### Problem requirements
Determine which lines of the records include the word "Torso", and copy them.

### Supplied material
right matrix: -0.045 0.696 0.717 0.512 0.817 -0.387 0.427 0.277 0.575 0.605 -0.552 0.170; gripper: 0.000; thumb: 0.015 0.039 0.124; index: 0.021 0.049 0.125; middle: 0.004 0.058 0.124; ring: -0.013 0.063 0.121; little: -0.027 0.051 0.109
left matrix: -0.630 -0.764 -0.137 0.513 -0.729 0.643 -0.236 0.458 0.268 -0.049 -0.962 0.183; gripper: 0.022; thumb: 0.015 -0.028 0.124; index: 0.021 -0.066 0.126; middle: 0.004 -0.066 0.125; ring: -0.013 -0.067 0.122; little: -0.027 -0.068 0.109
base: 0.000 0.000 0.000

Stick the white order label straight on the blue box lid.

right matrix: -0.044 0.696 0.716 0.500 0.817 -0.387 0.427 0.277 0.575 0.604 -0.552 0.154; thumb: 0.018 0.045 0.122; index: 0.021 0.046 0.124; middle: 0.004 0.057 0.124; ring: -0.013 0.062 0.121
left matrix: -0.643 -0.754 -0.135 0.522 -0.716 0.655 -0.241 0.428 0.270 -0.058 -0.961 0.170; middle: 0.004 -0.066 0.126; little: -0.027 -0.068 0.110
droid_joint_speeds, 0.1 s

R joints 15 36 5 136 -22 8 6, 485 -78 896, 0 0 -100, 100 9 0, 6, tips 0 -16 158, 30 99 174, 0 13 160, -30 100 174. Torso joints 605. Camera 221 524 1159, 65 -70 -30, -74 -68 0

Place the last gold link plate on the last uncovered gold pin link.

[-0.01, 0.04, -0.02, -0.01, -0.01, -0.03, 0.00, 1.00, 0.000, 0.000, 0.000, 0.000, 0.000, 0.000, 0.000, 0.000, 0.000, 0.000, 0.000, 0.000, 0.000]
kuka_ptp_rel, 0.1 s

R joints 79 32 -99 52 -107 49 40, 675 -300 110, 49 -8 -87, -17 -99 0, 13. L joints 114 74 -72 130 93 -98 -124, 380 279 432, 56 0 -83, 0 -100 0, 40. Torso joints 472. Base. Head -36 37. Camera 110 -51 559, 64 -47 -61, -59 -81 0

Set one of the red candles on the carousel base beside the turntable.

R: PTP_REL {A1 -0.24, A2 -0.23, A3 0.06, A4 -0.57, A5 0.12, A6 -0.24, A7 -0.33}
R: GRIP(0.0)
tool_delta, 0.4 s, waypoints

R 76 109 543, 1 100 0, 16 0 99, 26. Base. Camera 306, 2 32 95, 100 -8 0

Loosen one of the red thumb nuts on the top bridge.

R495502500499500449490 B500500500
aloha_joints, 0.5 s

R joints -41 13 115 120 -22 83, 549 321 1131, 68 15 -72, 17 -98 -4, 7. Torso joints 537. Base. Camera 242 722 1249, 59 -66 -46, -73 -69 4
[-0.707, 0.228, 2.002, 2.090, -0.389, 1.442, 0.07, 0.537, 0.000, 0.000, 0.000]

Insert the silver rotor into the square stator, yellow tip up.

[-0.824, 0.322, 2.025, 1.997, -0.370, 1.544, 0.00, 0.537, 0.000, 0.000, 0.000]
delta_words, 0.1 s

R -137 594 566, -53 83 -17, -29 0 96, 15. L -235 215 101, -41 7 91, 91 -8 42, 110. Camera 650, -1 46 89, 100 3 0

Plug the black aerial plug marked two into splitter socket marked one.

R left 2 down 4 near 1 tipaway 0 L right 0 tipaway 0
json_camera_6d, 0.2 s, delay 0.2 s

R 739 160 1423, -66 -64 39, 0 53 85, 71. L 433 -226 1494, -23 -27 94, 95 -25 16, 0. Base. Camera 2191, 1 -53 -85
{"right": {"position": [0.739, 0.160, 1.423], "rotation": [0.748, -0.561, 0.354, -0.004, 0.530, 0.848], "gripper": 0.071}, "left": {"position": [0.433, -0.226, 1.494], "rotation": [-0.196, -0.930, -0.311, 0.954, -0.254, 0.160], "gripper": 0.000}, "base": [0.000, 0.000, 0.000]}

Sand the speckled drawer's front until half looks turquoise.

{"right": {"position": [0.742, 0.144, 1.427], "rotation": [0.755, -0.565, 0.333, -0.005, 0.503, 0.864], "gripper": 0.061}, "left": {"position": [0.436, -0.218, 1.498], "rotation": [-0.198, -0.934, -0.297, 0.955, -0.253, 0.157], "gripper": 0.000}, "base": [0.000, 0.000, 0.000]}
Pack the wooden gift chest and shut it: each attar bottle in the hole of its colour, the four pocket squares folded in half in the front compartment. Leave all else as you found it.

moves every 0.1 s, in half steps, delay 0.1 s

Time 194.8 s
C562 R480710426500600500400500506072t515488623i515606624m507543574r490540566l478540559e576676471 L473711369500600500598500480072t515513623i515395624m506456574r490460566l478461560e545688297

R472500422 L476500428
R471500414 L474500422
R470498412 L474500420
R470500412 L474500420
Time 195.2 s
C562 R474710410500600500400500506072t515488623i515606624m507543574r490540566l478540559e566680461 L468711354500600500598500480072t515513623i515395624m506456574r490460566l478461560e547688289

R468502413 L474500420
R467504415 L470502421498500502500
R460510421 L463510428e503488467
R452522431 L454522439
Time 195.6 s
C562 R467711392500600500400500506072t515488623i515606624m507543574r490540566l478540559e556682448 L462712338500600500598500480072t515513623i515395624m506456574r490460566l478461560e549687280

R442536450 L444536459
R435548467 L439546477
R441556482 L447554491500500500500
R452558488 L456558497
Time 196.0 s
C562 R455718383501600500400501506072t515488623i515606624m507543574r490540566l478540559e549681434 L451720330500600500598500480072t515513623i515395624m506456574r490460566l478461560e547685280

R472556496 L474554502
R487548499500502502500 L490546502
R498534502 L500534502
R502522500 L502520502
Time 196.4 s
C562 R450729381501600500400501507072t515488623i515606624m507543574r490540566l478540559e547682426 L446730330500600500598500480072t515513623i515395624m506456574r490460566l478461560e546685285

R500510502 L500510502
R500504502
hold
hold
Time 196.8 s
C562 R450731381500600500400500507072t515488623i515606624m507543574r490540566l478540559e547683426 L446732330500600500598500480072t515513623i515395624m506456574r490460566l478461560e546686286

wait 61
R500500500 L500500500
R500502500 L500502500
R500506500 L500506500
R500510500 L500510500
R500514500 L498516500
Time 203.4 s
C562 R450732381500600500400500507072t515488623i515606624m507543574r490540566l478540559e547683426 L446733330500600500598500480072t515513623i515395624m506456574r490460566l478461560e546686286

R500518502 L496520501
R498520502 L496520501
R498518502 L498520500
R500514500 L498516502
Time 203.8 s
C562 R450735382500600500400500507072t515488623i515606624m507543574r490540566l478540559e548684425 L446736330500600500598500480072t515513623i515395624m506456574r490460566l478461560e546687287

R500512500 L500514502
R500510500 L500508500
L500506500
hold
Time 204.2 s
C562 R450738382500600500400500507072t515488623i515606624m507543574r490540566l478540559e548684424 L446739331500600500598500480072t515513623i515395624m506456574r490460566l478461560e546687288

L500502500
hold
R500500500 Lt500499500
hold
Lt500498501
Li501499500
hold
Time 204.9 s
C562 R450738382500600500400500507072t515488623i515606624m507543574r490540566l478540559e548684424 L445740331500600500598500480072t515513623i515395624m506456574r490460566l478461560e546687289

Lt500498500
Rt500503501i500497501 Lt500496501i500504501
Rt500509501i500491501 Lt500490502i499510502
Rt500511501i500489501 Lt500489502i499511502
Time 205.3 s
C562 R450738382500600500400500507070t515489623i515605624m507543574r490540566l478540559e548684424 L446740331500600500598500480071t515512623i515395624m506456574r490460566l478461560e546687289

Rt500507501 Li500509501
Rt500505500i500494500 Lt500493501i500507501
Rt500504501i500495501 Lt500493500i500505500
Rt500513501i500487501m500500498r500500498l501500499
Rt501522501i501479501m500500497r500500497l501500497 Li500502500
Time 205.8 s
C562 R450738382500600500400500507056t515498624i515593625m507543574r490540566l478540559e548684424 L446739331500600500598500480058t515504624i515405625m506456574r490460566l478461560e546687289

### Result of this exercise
R joints 15 36 5 136 -22 8 6, 485 -78 896, 0 0 -100, 100 9 0, 6, tips 0 -16 158, 30 99 174, 0 13 160, -30 100 174. Torso joints 605. Camera 221 524 1159, 65 -70 -30, -74 -68 0
R joints 79 32 -99 52 -107 49 40, 675 -300 110, 49 -8 -87, -17 -99 0, 13. L joints 114 74 -72 130 93 -98 -124, 380 279 432, 56 0 -83, 0 -100 0, 40. Torso joints 472. Base. Head -36 37. Camera 110 -51 559, 64 -47 -61, -59 -81 0
R joints -41 13 115 120 -22 83, 549 321 1131, 68 15 -72, 17 -98 -4, 7. Torso joints 537. Base. Camera 242 722 1249, 59 -66 -46, -73 -69 4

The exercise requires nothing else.